Bridget Jones looks and sounds a lot like Lisa Loeb, and her rambling song works very well both at the beginning and the end. Most of the host segments focus on Tom and Crow’s wedding preparations. The Cosmo Quiz and the rubber band analogy are very funny, but a little incongruous together. I loved the wedding, and Mike and the ‘Bots had great wrestler names at the end. Also, Jan in the Pan is a very creepy stripper.

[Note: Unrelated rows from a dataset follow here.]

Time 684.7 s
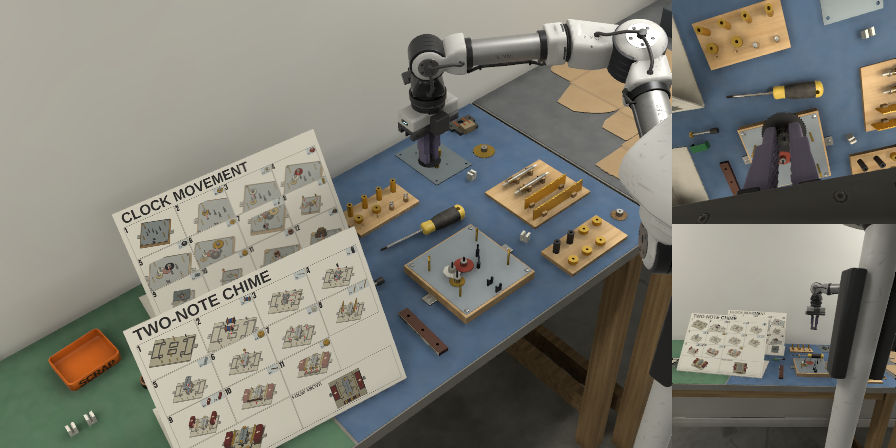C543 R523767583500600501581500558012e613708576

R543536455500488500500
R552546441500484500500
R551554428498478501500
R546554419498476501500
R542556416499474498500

The film segments have their share of problems. The short has a number of excellent opportunities for mockery (when looking at “Cupid’s Checklist,” Crow notes that “Cupid is anal”) but it bogs down in the various charts, checklists, and props used by the marriage-discouraging counselor. The film is a hard-to-follow mess. Most of the funny comments center around the casting of women who got ahead in their sport for athletic ability instead of sex appeal. When Peaches jogs down the road, looking for all the world like she has a pair of mini-basketballs stuffed down her sports bra, Mike notes that she’s “about as sexy as a concrete abutment.” While a dozen muscular women practice throwing each other across a crowded gymnasium, Tom says, “It’s like a stag film produced by the League of Women Voters.” During the third of three fifteen-minute wrestling matches filled with hair-pulling, leg-bending mayhem, Crow says, “My loins will never stir again.” It’s a fun short, but an awful film. The lady wrestlers would have been better served with a documentary.